SCALABLE FAIR CLUSTERING
This is an implementation (written by the authors) of the fair k-median clustering algorithm from the paper:
"Scalable Fair Clustering"
by Arturs Backurs, Piotr Indyk, Krzysztof Onak, Baruch Schieber, Ali Vakilian, Tal Wagner
Published in ICML 2019, available at https://arxiv.org/abs/1902.03519.
For the definition of fair clustering, please refer to the paper:
"Fair Clustering Through Fairlets"
by Flavio Chierichetti, Ravi Kumar, Silvio Lattanzi, Sergei Vassilvitskii
Published in NIPS 2017, available at https://arxiv.org/abs/1802.05733.
The main file is fairtree.py. Usage:
fairtree.py p q k dataset.csv [N]
p,q: Two integers that define the desired cluster balance. Namely, for p<=q, each output cluster with R red points and B blue points would satisfy min(R/B, B/R) >= p/q.
k: number of output clusters (k in k-median)
dataset.csv: Dataset file name, in CSV format. Each row represents a data point, and is a list of comma-separated numerical values. The first value is 0/1 and represents the sensitive color class (red/blue) of the point, the remaining values are its features.
N (optional): Integer sample size. If given, the code would run on a random sample of N records from the dataset.
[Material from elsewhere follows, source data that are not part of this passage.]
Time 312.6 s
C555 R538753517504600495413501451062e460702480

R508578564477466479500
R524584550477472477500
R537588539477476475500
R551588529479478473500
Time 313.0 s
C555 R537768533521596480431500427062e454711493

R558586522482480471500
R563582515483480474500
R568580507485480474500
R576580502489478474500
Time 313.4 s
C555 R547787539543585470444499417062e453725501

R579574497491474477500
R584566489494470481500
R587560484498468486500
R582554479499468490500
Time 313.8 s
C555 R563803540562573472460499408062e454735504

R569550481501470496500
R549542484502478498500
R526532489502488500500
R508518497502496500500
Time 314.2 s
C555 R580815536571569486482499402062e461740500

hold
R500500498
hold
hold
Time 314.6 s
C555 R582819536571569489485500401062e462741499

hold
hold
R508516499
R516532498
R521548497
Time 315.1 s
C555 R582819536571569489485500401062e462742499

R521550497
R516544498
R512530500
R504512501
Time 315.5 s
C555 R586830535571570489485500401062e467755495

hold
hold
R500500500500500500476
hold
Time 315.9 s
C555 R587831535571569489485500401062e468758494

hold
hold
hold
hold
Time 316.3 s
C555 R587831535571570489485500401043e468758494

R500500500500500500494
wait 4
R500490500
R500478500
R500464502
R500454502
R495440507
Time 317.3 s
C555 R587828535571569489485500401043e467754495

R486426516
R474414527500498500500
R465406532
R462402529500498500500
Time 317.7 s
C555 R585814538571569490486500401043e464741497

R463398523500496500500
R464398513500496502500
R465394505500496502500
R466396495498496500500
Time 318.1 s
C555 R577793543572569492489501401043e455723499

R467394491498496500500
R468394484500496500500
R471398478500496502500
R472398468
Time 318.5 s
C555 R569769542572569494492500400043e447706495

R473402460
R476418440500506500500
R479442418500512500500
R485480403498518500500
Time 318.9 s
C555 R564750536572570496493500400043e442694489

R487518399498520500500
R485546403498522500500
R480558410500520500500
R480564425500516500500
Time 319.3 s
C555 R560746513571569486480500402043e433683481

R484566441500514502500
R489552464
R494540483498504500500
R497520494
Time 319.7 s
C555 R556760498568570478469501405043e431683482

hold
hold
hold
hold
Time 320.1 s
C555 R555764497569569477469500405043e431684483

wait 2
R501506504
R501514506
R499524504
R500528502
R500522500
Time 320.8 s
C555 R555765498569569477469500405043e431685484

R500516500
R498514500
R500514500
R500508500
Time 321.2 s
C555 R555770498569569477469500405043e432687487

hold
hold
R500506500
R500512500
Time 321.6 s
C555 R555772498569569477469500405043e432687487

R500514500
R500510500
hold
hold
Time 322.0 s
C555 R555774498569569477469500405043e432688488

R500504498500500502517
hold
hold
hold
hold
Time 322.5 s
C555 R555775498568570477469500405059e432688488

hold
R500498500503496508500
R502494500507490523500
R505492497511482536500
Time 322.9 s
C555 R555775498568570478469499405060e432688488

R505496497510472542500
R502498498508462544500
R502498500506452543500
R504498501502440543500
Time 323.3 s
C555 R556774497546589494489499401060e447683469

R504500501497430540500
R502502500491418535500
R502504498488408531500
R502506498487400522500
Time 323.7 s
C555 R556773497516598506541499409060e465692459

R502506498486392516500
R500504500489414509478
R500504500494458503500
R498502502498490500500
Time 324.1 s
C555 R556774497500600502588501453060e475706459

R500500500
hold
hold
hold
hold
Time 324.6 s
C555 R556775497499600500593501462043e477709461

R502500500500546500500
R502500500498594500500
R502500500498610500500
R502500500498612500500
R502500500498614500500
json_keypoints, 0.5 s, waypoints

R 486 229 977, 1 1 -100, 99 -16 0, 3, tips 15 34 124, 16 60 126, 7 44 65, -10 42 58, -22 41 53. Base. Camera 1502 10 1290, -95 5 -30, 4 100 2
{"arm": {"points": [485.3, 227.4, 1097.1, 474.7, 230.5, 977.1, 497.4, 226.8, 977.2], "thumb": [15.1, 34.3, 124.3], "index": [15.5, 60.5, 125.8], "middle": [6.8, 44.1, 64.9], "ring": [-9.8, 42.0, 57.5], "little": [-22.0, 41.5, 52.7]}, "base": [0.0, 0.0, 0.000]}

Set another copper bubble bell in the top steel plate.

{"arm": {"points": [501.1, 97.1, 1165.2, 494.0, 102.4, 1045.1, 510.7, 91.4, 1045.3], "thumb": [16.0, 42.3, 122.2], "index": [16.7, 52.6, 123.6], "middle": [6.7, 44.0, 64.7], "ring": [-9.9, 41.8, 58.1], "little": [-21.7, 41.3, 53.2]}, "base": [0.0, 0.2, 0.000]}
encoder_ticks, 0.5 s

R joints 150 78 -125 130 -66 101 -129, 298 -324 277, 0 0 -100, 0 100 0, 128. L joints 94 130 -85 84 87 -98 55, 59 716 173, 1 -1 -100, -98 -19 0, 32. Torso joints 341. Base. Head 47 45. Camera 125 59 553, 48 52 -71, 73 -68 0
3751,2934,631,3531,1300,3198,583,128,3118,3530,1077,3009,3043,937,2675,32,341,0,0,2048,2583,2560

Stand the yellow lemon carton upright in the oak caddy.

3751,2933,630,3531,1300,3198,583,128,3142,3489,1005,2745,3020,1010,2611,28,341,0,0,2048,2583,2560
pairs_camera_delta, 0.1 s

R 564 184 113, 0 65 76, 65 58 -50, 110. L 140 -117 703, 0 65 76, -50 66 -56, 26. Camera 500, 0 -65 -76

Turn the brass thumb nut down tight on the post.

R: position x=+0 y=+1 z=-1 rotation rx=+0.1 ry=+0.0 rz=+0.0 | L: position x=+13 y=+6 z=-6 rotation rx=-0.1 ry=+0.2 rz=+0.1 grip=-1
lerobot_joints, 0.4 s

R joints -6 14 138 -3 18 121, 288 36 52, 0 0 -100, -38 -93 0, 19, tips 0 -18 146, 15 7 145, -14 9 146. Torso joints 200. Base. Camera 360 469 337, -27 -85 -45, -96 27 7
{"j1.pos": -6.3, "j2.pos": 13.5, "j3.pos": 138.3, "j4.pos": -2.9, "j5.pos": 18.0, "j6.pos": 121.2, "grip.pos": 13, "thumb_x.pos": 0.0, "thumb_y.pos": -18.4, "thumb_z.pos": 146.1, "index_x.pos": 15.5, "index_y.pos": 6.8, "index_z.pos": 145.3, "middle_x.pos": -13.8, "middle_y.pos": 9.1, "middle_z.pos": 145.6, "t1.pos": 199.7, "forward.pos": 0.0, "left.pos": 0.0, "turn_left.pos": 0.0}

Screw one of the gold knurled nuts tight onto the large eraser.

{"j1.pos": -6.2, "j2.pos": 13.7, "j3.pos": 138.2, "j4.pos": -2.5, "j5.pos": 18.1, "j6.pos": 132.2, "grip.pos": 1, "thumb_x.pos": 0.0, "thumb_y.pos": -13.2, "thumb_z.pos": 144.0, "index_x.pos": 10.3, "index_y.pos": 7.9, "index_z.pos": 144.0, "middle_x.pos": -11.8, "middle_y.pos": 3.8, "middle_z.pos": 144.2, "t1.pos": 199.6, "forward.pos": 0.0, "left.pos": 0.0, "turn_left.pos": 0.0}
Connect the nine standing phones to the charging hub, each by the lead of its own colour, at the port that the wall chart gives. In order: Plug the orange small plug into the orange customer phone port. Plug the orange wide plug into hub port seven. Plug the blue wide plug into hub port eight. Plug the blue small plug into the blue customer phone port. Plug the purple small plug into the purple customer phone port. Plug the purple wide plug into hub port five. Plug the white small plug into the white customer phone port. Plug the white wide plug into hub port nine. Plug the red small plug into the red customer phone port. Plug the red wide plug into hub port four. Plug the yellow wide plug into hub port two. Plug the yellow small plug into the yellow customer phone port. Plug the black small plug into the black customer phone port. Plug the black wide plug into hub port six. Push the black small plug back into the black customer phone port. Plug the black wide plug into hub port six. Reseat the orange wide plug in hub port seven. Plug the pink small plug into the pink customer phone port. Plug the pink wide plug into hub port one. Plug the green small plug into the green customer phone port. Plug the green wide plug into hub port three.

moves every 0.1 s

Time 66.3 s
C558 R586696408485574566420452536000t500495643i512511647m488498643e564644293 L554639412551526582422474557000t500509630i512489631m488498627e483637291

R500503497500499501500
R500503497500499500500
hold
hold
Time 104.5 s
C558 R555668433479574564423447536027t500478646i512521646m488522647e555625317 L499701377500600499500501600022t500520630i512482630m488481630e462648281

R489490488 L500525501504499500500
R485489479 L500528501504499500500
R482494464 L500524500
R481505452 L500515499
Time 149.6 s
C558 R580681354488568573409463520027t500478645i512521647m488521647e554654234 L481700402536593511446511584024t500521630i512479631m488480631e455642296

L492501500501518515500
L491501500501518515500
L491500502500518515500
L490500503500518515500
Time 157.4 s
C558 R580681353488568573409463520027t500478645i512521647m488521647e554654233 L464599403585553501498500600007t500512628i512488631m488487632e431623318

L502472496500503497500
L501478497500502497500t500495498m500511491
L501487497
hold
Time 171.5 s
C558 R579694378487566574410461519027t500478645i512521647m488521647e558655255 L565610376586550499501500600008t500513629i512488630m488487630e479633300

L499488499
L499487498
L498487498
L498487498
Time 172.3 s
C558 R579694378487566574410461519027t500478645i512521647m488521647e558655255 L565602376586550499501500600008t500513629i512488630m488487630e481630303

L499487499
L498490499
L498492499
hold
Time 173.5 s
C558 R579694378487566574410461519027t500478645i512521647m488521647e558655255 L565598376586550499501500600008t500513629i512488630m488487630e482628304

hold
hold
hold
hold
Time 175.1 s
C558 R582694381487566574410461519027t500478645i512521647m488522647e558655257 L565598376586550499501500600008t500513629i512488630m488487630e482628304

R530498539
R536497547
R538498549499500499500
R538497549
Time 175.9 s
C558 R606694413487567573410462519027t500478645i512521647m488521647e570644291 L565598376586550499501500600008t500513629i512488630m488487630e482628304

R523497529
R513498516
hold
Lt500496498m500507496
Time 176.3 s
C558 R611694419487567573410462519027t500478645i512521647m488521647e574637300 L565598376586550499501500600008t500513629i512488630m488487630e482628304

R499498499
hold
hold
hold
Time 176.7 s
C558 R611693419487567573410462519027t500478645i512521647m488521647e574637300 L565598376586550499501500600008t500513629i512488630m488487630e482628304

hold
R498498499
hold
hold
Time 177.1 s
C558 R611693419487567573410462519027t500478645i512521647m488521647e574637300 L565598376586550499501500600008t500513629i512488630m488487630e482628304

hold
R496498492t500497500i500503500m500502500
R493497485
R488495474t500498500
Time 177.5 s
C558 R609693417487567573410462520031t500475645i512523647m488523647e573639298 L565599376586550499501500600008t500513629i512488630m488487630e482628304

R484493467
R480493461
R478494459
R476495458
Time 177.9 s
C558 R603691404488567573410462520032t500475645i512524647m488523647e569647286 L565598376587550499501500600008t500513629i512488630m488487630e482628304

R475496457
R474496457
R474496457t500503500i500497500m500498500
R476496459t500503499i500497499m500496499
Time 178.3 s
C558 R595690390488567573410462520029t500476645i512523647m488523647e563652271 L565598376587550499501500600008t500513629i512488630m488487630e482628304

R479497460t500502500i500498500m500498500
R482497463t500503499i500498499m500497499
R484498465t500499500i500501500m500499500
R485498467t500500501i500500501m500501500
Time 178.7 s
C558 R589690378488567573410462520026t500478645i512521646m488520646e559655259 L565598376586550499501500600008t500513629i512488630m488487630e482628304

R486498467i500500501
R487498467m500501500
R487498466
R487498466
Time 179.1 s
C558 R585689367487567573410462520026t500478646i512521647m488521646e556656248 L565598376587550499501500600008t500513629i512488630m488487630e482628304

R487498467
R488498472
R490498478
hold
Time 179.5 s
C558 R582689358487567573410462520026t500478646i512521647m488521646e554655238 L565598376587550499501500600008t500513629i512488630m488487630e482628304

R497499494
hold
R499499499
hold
If not given, the code would run on the whole dataset.
The main part of the code computes a fairlet decomposition of the dataset (as defined in Chierichetti et al). Then a usual (non-fair) k-median algorithm is invoked on the fairlet centers. The resulting clustering is then extended to the whole dataset by assigning each data point to the cluster that contains its fairlet center. The yields the final fair clustering.
For usual k-median, the code invokes MATLAB. This requires Python 3.6 or older. Alternatively, the MATLAB invocation can be replaced by any other k-median implementation.
ACKNOWLEDGMENT: This work was supported in part by MIT-IBM Watson AI Lab collaboration.